On December 7, 2018, Ansa Assuncao LLP’s Maryland office team, working with their Texas colleagues, obtained dismissal of all causes of action against firm client Evergreen Tank Solutions, Inc. (“Evergreen”) in a suit brought by a Texas resident who sustained third-degree burns over 40% of his body (and other alleged injuries) while cleaning a tanker trailer for his employer. Plaintiff sued Evergreen, along with a host of other defendants, alleging product liability claims of design defect, manufacturing defect, and failure to warn. Plaintiff also claimed Evergreen was negligent and grossly negligent in its maintenance and inspection of the tanker, even though Evergreen’s only tangential involvement was as the tanker’s pre-incident lessor.
After removal to federal court, Evergreen filed multiple Federal Rule of Civil Procedure 12(b)(6) Motions to Dismiss in response to successive amended complaints filed and re-filed by Plaintiff.

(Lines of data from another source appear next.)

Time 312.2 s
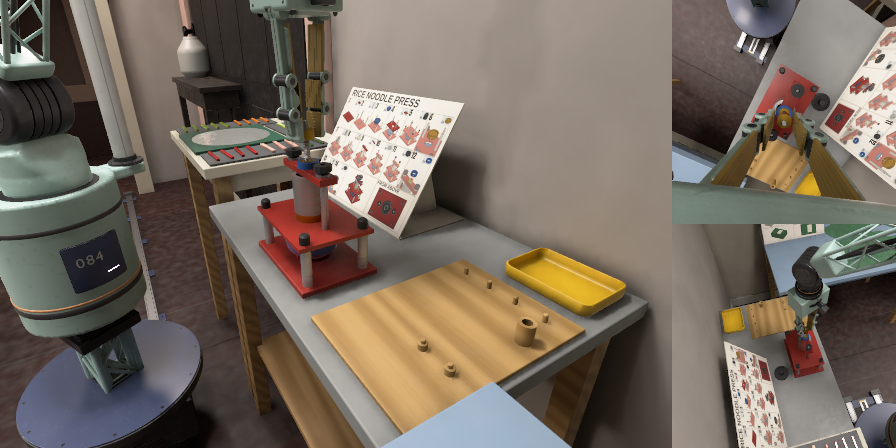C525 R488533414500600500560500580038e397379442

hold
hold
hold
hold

Over multiple motions, Evergreen argued that: (1) Plaintiff had, even with his amendments, failed to satisfy the federal pleading standard, relying instead on bare conclusory statements and legal allegations for all claims; (2) Plaintiff’s sparse allegations of fact against Evergreen stated no legally viable cause of action; and (3) even if they did, Plaintiff’s Complaint was barred by state and federal law: Chapter 82 of the Texas Civil Practice & Remedies Code (which, subject to proof of discrete facts not pled by Plaintiff, precludes liability for lessors not involved in manufacturing products) and the Graves Amendment, 49 U.S.C. § 30106 (which prohibits injury claims that arise from alleged use or operation of a vehicle against an owner who leases the vehicle to a third party absent sufficiently-alleged claims of wrongdoing by the owner).
The United States District Court for the Southern District of Texas agreed, finding that Plaintiff failed to plead a prima facie case against Evergreen. The Court found that, while Evergreen owned and bailed the tanker, no facts were alleged that Evergreen operated, maintained, or controlled the tanker once it was leased. Likewise, no facts were alleged to show that Evergreen inspected, parked, or supervised the parking of the tanker on the day of Plaintiff’s incident. As a mere owner/lessor, Evergreen had no involvement in the tanker’s design or manufacture. The Court further found that, even if Plaintiff’s claims had been sufficiently pled, they were barred by state and federal law and Evergreen had no duty to warn Plaintiff because a product’s lessor does not owe a duty to third parties who use a leased product as a matter of law. The Court dismissed all claims against Evergreen with prejudice.
A copy of the Court’s Opinion can be found here. George v. SI Group, Inc., No. G-16-360, 2018 WL 6435740 (S.D. Tex. Dec. 7, 2018).